International patent laws and US-negotiated trade agreements are impeding access to life-saving HIV medicines (antiretroviral therapy, ART), say researchers in a policy paper in PLoS Medicine.
"Multinational pharmaceutical companies, World Trade Organization members, US and European Union trade representatives, and health-care activists have clashed over provision of ART to people living with AIDS in developing countries," say Michael Westerhaus (Brigham and Women's Hospital) and Arachu Castro (Harvard Medical School).
Activists contend that current intellectual property law impedes the purchase of ART in resource-poor settings and allows pharmaceutical companies to monopolize the markets of developing nations. "As a result,' say the authors, "the cost of these treatments far exceeds personal and national budgets, and the development of more affordable generic alternatives is proscribed. "
In addition, they say, "the US has embarked on an aggressive campaign to liberalize trade through bilateral, regional, and multilateral trade agreements and this campaign also has an impact on access to ART. These agreements have conditioned liberalized trade upon the expansion of intellectual property law for multinational pharmaceutical companies holding patents for antiretrovirals among other essential medicines."

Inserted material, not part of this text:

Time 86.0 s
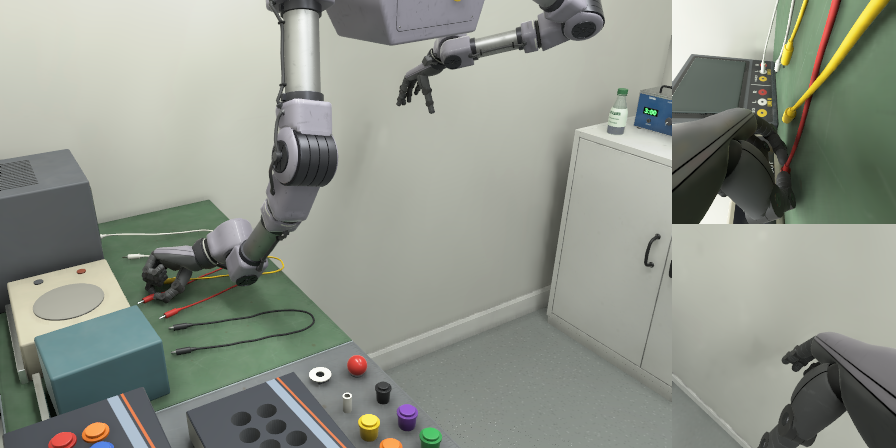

The agreements, say Westerhaus and Castro, extend the protection of patents beyond the current 20-year period, freeze generic manufacturing of ART, protect the manufacturers' drug testing data for five years (a practice known as data exclusivity), and limit options for poor countries to manufacture their own ART during a public health emergency.
Citation: Westerhaus M, Castro A (2006) How do intellectual property law and international trade agreements affect access to antiretroviral therapy? PLoS Med 3(8): e332.